Le télétravail est vite adopté. Chaque semaine a lieu une réunion avec tous les salariés. « On a créé plein de routines de communication pour prendre des décisions le plus vite possible et les transmettre au mieux. » Un questionnaire hebdomadaire est envoyé aux employés sur Slack pour prendre la température du moral des troupes. Pendant plusieurs mois, les deux confondateurs adossent leur salaire sur le plus bas de l’entreprise. À l’automne, la reprise espérée ne vient pas. Chaque mois, la société perd entre 80 et 90 % de son chiffre d’affaires mensuel et tourne à 10 % de son volume habituel de clients.

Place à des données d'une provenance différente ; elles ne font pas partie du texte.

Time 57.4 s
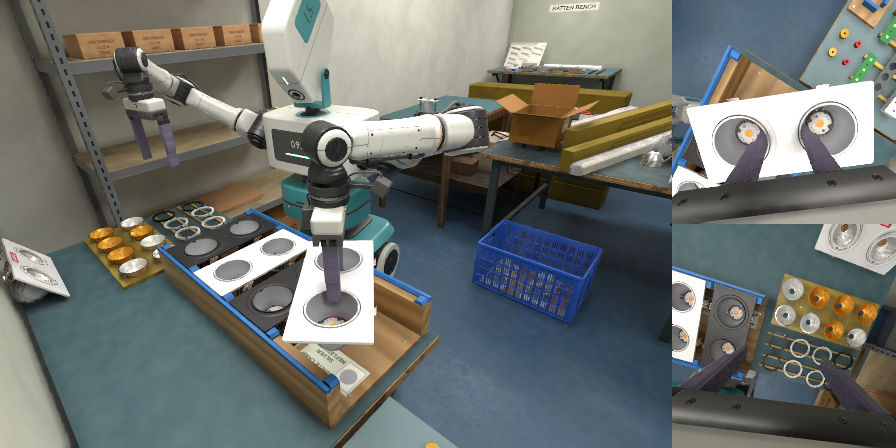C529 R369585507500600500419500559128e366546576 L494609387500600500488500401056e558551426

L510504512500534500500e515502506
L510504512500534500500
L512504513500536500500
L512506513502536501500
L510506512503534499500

Les dirigeants d’Evaneos doivent se rendre à l’évidence : tant qu’un vaccin ne sera pas disponible, le secteur du tourisme ne reprendra pas comme avant. Et même si les Français sont autorisés à voyager, encore faut-il que les destinations puissent les accueillir.

« Au départ, on s’est dit : “Ça va durer trois mois”, admet Éric La Bonnardière. Puis, on s’est rendu compte qu’il ne faut jamais évacuer le scénario le plus pessimiste. »

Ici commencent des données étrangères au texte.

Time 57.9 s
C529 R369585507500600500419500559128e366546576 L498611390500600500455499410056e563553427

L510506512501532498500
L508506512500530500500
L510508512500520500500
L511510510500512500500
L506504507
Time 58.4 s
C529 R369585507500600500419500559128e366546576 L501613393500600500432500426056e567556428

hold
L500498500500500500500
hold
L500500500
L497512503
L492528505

Seule issue possible pour sauver l’entreprise : un plan social, ou plutôt un « plan de sauvegarde de l’emploi » (PSE). Cinquante personnes doivent quitter Evaneos. Lorsqu’on demande à Éric La Bonnardière comment il a vécu cette annonce, le trentenaire marque une pause. « C’est évidemment quelque chose qu’on aurait aimé ne jamais vivre, confie-t-il. D’autant plus dans une boîte comme la nôtre où l’aspect humain est majeur. Après, j’ai appris que ce qui est important dans ces moments-là, c’est d’expliquer les choses, de rester transparent et authentique. » Un sentiment que partage Benoît Guigou : « Dès le mois de mars, on a communiqué sur les différents scénarios possibles. Quand le plan de licenciements a eu lieu, c’était une grande tristesse, mais ce n’était pas vraiment une surprise. » En décembre 2020, un reportage de La Croix L’Hebdo raconte ce moment difficile et la compréhension inhabituelle manifestée par les employés licenciés. Selon les dirigeants, quelques-uns ont déjà retrouvé du travail, d’autres se sont lancés dans l’entrepreneuriat.

Encore plus responsables

En ce début d’année 2021, la tempête du coronavirus ne s’est pas apaisée. Cela n’empêche pas Éric La Bonnardière de tourner vers l’avenir un regard positif, « optimiste ». Il veut voir à travers cette crise des « opportunités ». Plus que jamais, il croit au modèle d’un tourisme plus durable. « C’est une vraie demande des voyageurs de comprendre leur impact, de mettre du sens dans leur voyage, de partir peut-être moins souvent mais plus longtemps et de manière plus réfléchie », souligne-t-il. Le niveau d’exigence a été remonté d’un cran. Certains partenaires considérés comme pas assez vertueux ont été écartés, tout comme les activités faisant intervenir des animaux, les balades à dos d’éléphants par exemple. Evaneos a également lancé un projet « Agency Score ». Les agences locales sont notées sur leur situation financière et la qualité de leurs services, et en fonction de leur engagement social et environnemental. Un autre chantier a été ouvert pour compenser 100 % des émissions de carbone des séjours proposés. Le prix de chaque voyage inclura une compensation carbone, qui permettra, par exemple, de financer un programme de reforestation. L’entreprise vise par ailleurs l’obtention de la certification B Corp. Ce label créé aux États-Unis en 2006 distingue les sociétés privées qui intègrent dans leur mission des objectifs sociaux, sociétaux et environnementaux. Seules 3 700 entreprises à travers le monde, parmi lesquelles Patagonia, Nature et Découvertes ou Innocent Drinks, ont à ce jour obtenu la certification. Le monde d’après a déjà son agence de voyage.